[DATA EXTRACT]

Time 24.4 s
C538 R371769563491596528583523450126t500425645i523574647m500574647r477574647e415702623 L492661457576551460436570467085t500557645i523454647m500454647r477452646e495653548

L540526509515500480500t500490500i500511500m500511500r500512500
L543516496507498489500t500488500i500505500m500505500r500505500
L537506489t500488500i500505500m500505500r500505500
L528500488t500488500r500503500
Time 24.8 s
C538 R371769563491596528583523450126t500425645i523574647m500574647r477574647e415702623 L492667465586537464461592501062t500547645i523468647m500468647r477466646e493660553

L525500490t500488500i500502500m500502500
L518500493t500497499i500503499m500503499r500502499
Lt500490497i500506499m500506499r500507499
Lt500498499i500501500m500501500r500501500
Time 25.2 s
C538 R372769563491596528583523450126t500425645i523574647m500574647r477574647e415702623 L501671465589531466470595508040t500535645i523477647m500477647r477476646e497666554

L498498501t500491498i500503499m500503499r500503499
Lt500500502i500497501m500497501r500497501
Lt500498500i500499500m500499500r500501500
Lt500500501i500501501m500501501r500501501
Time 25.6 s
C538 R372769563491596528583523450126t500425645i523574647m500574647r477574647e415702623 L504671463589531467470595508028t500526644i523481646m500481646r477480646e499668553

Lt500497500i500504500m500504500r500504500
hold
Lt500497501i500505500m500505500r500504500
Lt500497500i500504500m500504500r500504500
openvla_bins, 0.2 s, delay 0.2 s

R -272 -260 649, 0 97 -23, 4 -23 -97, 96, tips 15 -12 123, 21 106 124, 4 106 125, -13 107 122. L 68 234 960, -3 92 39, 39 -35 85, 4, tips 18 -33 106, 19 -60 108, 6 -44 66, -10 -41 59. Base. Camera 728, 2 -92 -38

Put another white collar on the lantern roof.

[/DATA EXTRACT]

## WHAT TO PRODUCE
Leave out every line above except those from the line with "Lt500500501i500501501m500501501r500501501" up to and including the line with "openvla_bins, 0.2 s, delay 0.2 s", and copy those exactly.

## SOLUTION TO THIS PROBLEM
Lt500500501i500501501m500501501r500501501
Time 25.6 s
C538 R372769563491596528583523450126t500425645i523574647m500574647r477574647e415702623 L504671463589531467470595508028t500526644i523481646m500481646r477480646e499668553

Lt500497500i500504500m500504500r500504500
hold
Lt500497501i500505500m500505500r500504500
Lt500497500i500504500m500504500r500504500
openvla_bins, 0.2 s, delay 0.2 s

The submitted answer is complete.